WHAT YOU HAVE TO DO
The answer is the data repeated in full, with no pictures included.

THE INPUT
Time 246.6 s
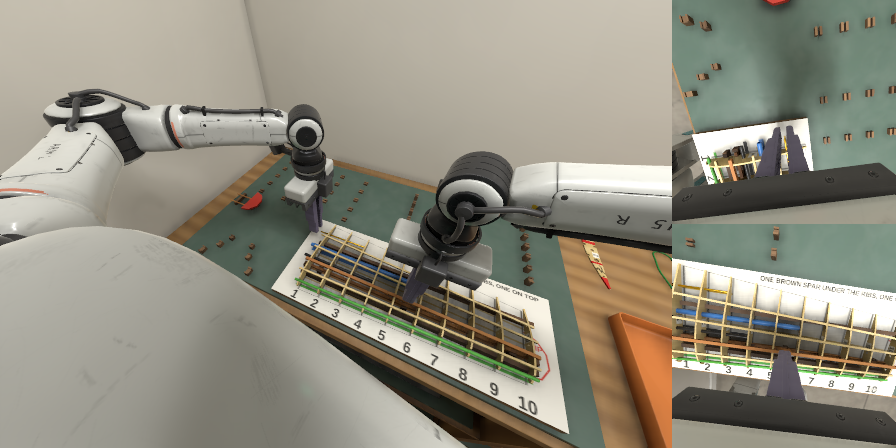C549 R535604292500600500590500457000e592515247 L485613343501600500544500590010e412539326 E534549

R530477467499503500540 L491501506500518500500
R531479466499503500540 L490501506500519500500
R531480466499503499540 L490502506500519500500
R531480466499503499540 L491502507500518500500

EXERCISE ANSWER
Time 246.6 s
C549 R535604292500600500590500457000e592515247 L485613343501600500544500590010e412539326 E534549

R530477467499503500540 L491501506500518500500
R531479466499503500540 L490501506500519500500
R531480466499503499540 L490502506500519500500
R531480466499503499540 L491502507500518500500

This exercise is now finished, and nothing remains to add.